Its good that some people of sense and the ability to analyze have taken up the discussion with "The snake". Weve gone over this with him about sebendy leben times and he still keeps repeating the same crap.

Snakes understanding about "micro/v macroevolution " is wholly spun by the AIG boys, especially Safarti who has, in the face of reasonable science, tried to foist a definition of the terms by improper use and silly inference. Micro evolution is merely the evolution that occurs below a species level and is more the expression of a Darwinian mechanism, whereas Macro evolution is anything above the species level (like genus and up).

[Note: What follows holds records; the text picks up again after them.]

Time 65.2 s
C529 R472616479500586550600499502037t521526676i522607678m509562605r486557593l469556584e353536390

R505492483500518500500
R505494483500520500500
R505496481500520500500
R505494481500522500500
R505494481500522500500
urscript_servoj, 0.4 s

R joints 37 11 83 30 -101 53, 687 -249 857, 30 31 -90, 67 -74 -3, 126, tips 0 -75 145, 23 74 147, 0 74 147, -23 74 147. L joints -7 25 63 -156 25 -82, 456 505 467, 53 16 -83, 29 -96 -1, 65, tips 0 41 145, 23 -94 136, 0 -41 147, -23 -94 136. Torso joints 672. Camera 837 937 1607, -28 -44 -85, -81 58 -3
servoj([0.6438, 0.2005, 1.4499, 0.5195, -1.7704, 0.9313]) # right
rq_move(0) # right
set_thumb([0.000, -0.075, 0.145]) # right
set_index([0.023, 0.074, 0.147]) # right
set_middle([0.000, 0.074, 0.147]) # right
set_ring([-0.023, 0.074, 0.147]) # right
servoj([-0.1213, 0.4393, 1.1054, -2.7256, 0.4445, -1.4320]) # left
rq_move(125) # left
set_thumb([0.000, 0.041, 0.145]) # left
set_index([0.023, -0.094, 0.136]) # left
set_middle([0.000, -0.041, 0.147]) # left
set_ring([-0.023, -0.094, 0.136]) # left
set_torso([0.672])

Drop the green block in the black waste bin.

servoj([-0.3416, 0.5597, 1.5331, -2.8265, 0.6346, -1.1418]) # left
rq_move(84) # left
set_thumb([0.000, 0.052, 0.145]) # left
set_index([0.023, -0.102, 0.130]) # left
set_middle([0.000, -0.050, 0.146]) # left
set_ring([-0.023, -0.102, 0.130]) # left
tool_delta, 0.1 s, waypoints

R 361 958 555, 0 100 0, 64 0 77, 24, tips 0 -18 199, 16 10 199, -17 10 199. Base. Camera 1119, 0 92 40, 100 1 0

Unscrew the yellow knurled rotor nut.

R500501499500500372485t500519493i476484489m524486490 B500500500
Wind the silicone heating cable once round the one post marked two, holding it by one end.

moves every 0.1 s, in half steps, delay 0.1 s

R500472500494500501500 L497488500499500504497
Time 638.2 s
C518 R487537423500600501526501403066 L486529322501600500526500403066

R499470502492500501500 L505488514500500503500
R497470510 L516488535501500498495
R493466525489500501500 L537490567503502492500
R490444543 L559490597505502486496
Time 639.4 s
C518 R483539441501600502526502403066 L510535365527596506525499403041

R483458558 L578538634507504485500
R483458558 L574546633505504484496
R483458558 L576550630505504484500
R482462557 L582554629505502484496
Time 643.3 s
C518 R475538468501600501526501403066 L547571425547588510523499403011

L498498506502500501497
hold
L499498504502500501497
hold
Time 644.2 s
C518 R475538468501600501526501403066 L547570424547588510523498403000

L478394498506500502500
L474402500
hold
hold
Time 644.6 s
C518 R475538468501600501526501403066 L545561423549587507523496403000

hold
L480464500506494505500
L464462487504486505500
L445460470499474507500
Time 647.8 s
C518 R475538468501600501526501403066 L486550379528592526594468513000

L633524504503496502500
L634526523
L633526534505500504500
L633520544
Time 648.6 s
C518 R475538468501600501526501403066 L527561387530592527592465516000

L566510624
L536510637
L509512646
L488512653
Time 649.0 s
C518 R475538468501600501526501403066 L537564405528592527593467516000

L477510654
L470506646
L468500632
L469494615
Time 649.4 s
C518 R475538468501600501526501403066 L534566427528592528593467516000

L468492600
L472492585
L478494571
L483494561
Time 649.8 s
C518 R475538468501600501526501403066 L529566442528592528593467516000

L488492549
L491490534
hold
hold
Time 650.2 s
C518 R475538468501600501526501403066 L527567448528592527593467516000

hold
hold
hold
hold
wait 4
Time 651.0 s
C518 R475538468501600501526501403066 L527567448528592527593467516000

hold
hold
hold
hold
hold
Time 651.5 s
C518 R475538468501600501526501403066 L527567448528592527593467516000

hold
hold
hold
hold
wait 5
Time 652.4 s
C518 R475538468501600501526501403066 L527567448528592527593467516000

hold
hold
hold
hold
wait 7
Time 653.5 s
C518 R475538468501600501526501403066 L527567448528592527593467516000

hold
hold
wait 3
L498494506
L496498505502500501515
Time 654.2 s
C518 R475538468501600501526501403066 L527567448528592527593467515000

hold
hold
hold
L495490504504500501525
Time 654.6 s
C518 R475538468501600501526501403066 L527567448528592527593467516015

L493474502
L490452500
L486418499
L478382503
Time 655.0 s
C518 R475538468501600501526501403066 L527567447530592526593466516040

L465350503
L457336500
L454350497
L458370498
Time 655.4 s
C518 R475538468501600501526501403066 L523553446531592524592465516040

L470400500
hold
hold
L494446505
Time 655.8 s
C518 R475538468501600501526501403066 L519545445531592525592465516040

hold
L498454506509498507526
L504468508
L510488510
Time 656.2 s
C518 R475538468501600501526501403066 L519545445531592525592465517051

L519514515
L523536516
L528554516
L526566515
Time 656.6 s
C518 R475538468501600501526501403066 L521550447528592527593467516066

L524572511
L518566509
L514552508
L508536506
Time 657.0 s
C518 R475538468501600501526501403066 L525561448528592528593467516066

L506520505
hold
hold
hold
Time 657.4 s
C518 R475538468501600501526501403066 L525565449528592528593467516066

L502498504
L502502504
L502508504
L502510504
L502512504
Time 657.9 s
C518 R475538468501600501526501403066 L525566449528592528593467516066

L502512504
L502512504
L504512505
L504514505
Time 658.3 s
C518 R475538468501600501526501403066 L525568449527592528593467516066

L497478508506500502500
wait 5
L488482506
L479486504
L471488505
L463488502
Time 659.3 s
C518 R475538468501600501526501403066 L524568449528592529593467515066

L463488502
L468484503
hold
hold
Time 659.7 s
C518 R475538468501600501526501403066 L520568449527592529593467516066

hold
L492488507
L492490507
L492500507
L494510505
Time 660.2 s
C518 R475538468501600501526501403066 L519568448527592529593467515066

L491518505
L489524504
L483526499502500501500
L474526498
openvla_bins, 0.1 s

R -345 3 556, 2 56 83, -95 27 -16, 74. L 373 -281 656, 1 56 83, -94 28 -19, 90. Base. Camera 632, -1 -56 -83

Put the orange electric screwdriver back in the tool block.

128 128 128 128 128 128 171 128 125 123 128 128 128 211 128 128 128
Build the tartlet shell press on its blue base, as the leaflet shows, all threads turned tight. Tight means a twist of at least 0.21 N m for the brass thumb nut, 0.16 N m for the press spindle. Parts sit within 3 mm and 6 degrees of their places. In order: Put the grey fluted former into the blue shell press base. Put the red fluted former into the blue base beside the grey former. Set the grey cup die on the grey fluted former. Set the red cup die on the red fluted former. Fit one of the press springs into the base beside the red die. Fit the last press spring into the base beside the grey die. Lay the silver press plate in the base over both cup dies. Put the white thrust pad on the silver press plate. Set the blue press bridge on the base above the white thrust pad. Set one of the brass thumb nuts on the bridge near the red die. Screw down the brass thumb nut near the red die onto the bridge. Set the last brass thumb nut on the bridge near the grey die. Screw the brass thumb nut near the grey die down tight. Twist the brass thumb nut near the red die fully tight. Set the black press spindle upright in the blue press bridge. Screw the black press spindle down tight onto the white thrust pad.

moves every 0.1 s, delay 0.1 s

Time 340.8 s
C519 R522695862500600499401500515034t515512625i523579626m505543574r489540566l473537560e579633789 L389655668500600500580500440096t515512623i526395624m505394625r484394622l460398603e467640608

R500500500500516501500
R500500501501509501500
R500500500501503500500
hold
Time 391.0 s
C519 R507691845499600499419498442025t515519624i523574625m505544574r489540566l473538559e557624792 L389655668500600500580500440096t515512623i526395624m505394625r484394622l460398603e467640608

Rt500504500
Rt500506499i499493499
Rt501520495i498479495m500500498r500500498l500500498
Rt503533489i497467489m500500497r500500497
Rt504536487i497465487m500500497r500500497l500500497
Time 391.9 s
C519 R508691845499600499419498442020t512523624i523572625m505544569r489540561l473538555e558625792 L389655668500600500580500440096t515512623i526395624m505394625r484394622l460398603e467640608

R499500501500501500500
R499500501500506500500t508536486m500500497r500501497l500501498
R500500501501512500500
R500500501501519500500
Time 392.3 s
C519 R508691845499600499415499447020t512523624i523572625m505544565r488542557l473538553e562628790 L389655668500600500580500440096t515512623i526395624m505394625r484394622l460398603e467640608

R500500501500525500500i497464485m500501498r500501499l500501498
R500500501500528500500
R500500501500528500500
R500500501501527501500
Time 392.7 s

Mayr made his career defining the mechanisms of overlapping "ring" species from the Argentine Gulls which form a continuous group of gulls having overlaps of "ring groups" and a little salamander called Ensatina. To see the mechanisms at work and seeing that macroevolution has occured in these new species (and genuses) that have speciated under allopatry.
The important related question to evolutionary sciences nowadays (hint;-it aint having anything to do with Creationism), Its how is genetic isolation acquired in sympatry and allopatry ? and what defines the rates of speciation?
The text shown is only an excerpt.